Tactical budgets, hearing delays and inexperienced judges. Is budgeting working?
When it comes to budgeting, the theory is solid, but there are two major problems in practice. Firstly, the unacceptable delays in getting budgeting hearings listed. Secondly, the judges.
As the Gazette reported recently, parties are having to wait up to 10 months for case management conferences to be listed, by which time the budget will often be out of date.
And when the budget does come before the judge, the lack of proper training, or experience in what is a reasonable amount for lawyers to charge for a particular case, is only too apparent.
The new senior costs judge, Master Gordon-Saker, tackled this issue head on at a recent conference of the Commercial Litigation Association. In a refreshingly honest analysis of the situation, he explained that the training judges have received has focused on ‘the mechanics of budgeting’, such as how to chart a course through Precedent H.

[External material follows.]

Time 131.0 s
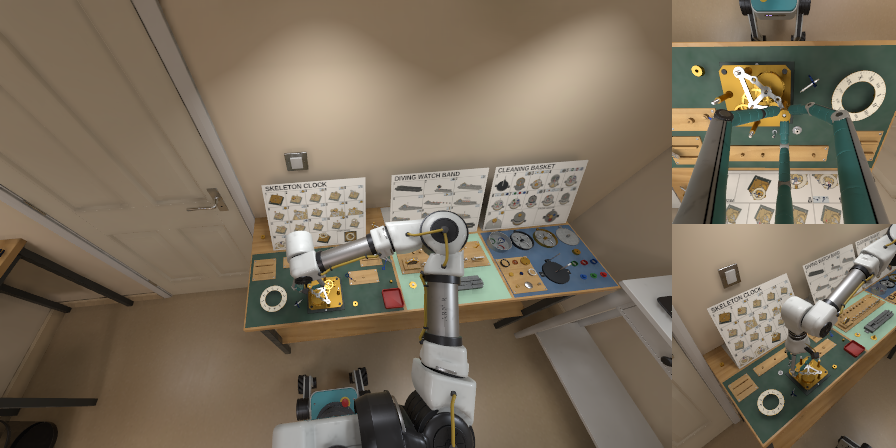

But it has done nothing to help judges know how much lawyers should be able to charge for different types of case.
This wouldn’t be quite such a problem if more district judges were drawn from the solicitors’ profession, where at least a judge would be able to think back to what their own firm might have charged for a case – if their practice undertook that particular kind of work. But of course most DJs come from the bar, and they simply don’t have any such experience to draw upon.
Will the new guideline hourly rates help judges, when they eventually materialise? Actually not that much – because DJs will still need to make a judgment call on what is a reasonable number of hours for lawyers to spend on a case.
So faced with an empty knowledge bank on what a reasonable figure would look like, the danger is that judges will overly rely on a comparison between the two budgets. And budgeting becomes susceptible to tactical games.
Especially in the personal injury field, lawyers on both sides are complaining of ‘tactical’ budgeting. Defendants argue that claimant lawyers are putting in excessive budgets for routine cases, for example in the disease sphere. The judge will slash the budget by a certain percentage, but in defendant’s eyes, even the reduced figure is still far more than the claimant firm normally charges - with the judge lacking the knowledge to insist on a more realistic figure.
On the claimant side of the fence, lawyers argue that defendants are putting in excessively low budgets. Thanks to qualified one-way costs shifting, defendants have little chance of recovering their costs, even if they win – unless the claimant fails to beat an offer to settle. So why not pitch the budget low, and make the claimant’s figure look high? Plus, defendants will be understandably reluctant to spend too much time creating a budget in a QOCS regime where they know they are unlikely to get their costs back anyway.
What is the solution here? Having budgets assessed by costs judges, who see these cases day in, day out and have an excellent grasp of what constitutes a reasonable figure – would be a good solution. But you would need more costs judges, and that would involve expense. In these austere times, there is zero chance of a government of any colour choosing to spend its cash on ensuring that lawyers get paid the right amount.
Likewise, if judges had an independent costs lawyer available at court to assist them in making these judgments, that would be a huge help. But it’s not going to happen.
At the very least, the budgets filed with the court should be used to build up a database, tracking the type of case, and the legal fees budgeted and eventually awarded – though it would be a long time before this were big enough to offer any practical value.
And if we’re looking that far into the future, the problem may have been solved by other means. The fixed fees which have been introduced in lower-value personal injury work are intended to be extended throughout the fast track – and Lord Justice Jackson has recently been pushing for this to happen soon (albeit that the government has got other priorities).
But fixed fees will not necessarily stop at the fast track. Indeed, in a judgment only last month, a High Court judge called for fixed pricing of legal fees in litigation. He endorsed previous comments on the topic from Lord Neuberger, who back on May 2012 had highlighted the inefficiency of hourly billing, and suggested that fixed pricing will be the future.
If lawyers are litigating for a fixed fee, then budgeting will no longer be needed at all. Perhaps the profession may find itself looking back fondly at the days of Precedent H.